Light Friday: Nobels and Yanks (and Mets), Jet Engine-Powered Laptops, Political Name Calling...

By David R. Butcher

...Farewell to an Engineering Prodigy, a Satirical Look at Mankind's Greatest Inventions, a Four-Legged Chicken, a Tiny Six-Shooter and MORE!

Big National News!
Yes, bigger than when catcher Paul Lo Duca of the MLB National League's New York Mets tagged out two L.A. Dodgers players back-to-back at the plate on the same play on Wednesday's Game 1 of this NL series.

This year's Nobel announcements began Monday, with the Nobel Prize in medicine going to Americans Andrew Z. Fire and Craig C. Mello for discovering a powerful way to turn off the effect of specific genes, opening a potential new avenue for fighting diseases as diverse as cancer and AIDS. Their work dealt with how messenger RNA can be prevented from delivering its message to the protein-making machinery.

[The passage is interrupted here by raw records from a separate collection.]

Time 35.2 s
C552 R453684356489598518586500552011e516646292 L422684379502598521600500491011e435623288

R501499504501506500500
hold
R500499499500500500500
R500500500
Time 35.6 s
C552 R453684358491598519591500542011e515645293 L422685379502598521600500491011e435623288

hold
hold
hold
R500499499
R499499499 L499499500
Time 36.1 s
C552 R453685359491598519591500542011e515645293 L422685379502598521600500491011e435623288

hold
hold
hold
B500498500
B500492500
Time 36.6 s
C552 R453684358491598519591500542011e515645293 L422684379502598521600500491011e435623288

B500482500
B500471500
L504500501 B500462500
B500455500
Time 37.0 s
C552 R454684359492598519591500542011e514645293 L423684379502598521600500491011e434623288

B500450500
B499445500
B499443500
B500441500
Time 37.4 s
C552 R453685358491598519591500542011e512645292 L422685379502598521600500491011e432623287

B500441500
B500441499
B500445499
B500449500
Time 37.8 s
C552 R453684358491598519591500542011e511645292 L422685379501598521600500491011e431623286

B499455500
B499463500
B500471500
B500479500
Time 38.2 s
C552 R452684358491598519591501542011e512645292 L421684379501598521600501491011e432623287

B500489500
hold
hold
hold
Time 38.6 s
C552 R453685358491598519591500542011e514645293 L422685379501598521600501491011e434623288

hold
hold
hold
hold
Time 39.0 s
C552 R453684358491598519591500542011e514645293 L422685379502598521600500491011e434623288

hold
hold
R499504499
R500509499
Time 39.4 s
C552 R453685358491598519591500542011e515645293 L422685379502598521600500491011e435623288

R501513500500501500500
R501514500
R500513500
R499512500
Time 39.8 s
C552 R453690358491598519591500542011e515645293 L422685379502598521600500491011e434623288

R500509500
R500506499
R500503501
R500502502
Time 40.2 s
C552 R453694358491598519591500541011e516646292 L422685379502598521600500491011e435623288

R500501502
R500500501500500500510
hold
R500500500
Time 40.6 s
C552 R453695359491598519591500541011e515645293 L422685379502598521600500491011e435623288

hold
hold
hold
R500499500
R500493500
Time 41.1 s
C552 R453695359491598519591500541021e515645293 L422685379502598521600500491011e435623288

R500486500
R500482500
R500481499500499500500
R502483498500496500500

The next day, Americans John C. Mather and George F. Smoot won the physics prize for work that helped cement the big-bang theory of how the universe was and deepen understanding of the origin of galaxies and stars created (Apparently "42" didn't cut it.).

Then Roger Kornberg — son of 1959 Nobel Prize winner Arthur Kornberg — won the chemistry prize for his work that produced a detailed picture of what scientists call transcription in eukaryotes, the group of organisms that includes humans and other mammals, the Royal Swedish Academy of Sciences said in its citation. The Kornbergs are the sixth father and son to both win Nobel Prizes.

So far this year, a total of five Americans won Nobels in medicine, physics and chemistry, the first all-American club of science laureates since 1983. Yup, Yanks swept the science Nobels…but the Mets still beat the Dodgers (last night, too).

Sad News
An 18-year-old engineering prodigy was killed last Saturday when he lost control of his motorcycle and crashed into a guardrail and a pole.

Derek Jacobs, who gained national attention in 2002 when he and his family received identification chip implants on live television, was set to receive his engineering degree this year after only two years at Florida International University. According to his mother, he wanted to be a neurosurgeon.

At age 12, Jacobs became certified by Microsoft as a systems engineer and was qualified to run corporate computer networks. Two years later, he and his family had identity chips implanted on live television.

Jacobs had pushed his parents to look into the chips as a way to help store medical information for his father, who suffered a host of health problems, including cancer.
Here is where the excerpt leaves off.